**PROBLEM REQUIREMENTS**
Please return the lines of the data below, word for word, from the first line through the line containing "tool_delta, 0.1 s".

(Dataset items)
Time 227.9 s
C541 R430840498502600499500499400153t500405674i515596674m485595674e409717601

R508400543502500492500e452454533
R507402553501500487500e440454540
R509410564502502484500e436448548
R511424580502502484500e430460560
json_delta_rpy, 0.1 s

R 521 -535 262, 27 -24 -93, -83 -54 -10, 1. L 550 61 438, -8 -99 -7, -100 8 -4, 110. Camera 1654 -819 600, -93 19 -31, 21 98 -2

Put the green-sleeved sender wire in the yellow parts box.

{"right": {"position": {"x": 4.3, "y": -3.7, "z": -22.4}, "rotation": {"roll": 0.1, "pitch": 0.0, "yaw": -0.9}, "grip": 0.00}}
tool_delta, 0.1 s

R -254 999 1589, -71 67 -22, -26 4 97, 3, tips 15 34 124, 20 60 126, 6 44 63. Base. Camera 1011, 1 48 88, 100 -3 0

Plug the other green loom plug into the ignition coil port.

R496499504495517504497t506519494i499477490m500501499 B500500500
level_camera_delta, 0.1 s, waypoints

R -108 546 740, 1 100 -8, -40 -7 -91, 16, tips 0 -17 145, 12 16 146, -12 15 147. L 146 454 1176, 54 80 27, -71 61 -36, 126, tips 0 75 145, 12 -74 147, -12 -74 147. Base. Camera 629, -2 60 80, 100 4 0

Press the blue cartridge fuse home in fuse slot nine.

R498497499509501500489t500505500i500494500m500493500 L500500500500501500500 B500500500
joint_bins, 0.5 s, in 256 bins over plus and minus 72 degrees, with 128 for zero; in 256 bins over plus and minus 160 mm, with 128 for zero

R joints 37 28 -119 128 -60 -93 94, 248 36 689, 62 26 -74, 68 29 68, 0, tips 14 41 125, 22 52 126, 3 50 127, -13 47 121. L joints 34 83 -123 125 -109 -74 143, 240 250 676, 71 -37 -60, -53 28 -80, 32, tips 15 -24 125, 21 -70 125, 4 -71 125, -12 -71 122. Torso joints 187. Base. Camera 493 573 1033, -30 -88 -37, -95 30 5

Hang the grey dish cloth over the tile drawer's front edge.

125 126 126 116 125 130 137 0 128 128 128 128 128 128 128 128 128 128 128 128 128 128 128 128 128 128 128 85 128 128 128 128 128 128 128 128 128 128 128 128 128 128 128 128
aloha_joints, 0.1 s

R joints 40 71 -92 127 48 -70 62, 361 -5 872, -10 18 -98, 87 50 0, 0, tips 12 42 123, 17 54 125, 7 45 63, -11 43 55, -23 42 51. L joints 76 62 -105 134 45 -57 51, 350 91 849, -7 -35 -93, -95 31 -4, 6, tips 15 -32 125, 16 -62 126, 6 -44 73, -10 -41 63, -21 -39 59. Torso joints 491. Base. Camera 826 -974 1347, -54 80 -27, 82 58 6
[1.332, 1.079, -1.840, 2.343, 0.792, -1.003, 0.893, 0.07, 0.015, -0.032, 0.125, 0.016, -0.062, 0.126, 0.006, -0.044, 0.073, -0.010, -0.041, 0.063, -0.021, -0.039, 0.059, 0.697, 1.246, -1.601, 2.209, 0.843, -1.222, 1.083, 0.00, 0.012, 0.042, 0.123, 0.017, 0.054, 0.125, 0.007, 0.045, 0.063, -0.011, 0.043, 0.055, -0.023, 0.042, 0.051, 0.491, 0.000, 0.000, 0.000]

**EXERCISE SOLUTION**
Time 227.9 s
C541 R430840498502600499500499400153t500405674i515596674m485595674e409717601

R508400543502500492500e452454533
R507402553501500487500e440454540
R509410564502502484500e436448548
R511424580502502484500e430460560
json_delta_rpy, 0.1 s

R 521 -535 262, 27 -24 -93, -83 -54 -10, 1. L 550 61 438, -8 -99 -7, -100 8 -4, 110. Camera 1654 -819 600, -93 19 -31, 21 98 -2

Put the green-sleeved sender wire in the yellow parts box.

{"right": {"position": {"x": 4.3, "y": -3.7, "z": -22.4}, "rotation": {"roll": 0.1, "pitch": 0.0, "yaw": -0.9}, "grip": 0.00}}
tool_delta, 0.1 s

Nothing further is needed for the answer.